While the AI RMF provides the “what to do,” NIST’s work on adversarial machine learning provides the “how to talk about it.” Specifically, A Taxonomy and Terminology of Adversarial Machine Learning (NISTIR 8269) creates a structured vocabulary for describing attacks on AI systems. Using this common language is essential for clear communication in your reports and for building a shared understanding of threats across the industry.

The taxonomy classifies attacks along several key dimensions, allowing you to precisely characterize an adversarial scenario.

NIST Adversarial ML Taxonomy Dimensions Attacker Goal (e.g., Evade, Poison) Knowledge (e.g., White-box) Capability (e.g., Input Manipulation) Attack Phase (e.g., Training, Inference) Key Dimensions of an Adversarial Attack

Core Dimensions of the Taxonomy:

  • Attacker’s Goal: What is the adversary trying to achieve? This could be an evasion attack (misclassification at inference time), a poisoning attack (corrupting the training data), a privacy attack (extracting sensitive information), or an abuse attack (using the model for unintended, harmful purposes).
  • Attacker’s Knowledge: How much does the adversary know about the target model? This ranges from white-box (full knowledge of architecture, parameters, and training data) to gray-box (partial knowledge) and black-box (only input/output access).
  • Attacker’s Capability: What can the adversary manipulate? This includes control over the training data, the model itself, or just the inputs at inference time.
  • Attack Phase: When does the attack occur? It can happen during the training phase (e.g., data poisoning) or the inference phase (e.g., evasion with adversarial examples).

Practical Application for AI Red Teamers

Integrating NIST frameworks into your workflow adds structure, clarity, and authority to your operations. You are no longer just “breaking things”; you are systematically measuring risk within an industry-recognized framework.

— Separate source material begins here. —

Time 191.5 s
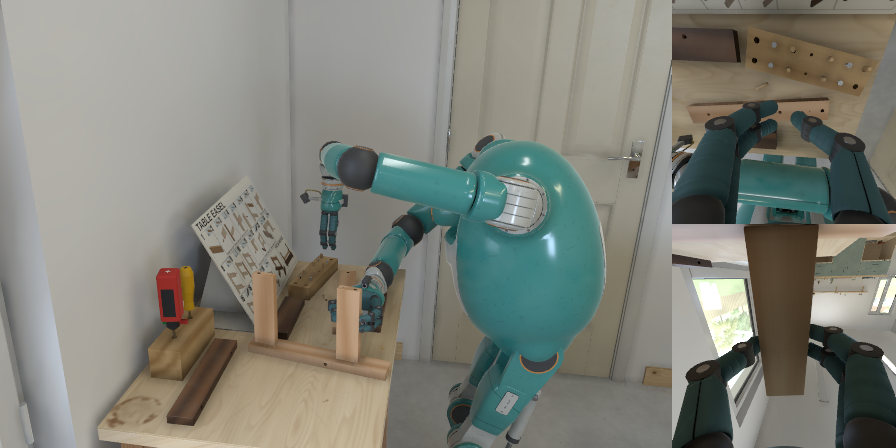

  1. Scoping with the AI RMF: Use the Map function as a guide for your initial threat modeling. Ask stakeholders: What are the system’s contexts, limitations, and potential negative impacts? This ensures your testing focuses on the most relevant risks.
  2. Executing within the AI RMF: Frame your red team engagement as a key activity within the Measure function. This elevates your work from a simple penetration test to a formal risk assessment process.
  3. Reporting with the NISTIR 8269 Taxonomy: Use the taxonomy to structure your findings. Describing an attack with this precise terminology eliminates ambiguity and allows for better comparison and mitigation planning.
# Example Finding Structured with NIST Terminology
Finding ID: ART-2024-012
Attack Scenario: LLM Prompt Injection for Policy Evasion

# NISTIR 8269 CLASSIFICATION:
– Attacker Goal: Evasion (bypassing safety filters) & Abuse (generating harmful content)
– Attacker Knowledge: Black-box (interaction via public API only)
– Attacker Capability: Inference-time input manipulation
– Attack Phase: Inference

# AI RMF MAPPING:
– Function: Measure (TEVV of model robustness)
– Risk Addressed: Risk of malicious use and reputational harm, as identified in the ‘Map’ phase.

By adopting this structured approach, your red team provides not just a list of vulnerabilities but a clear, actionable assessment of risk that aligns directly with established governance and management processes.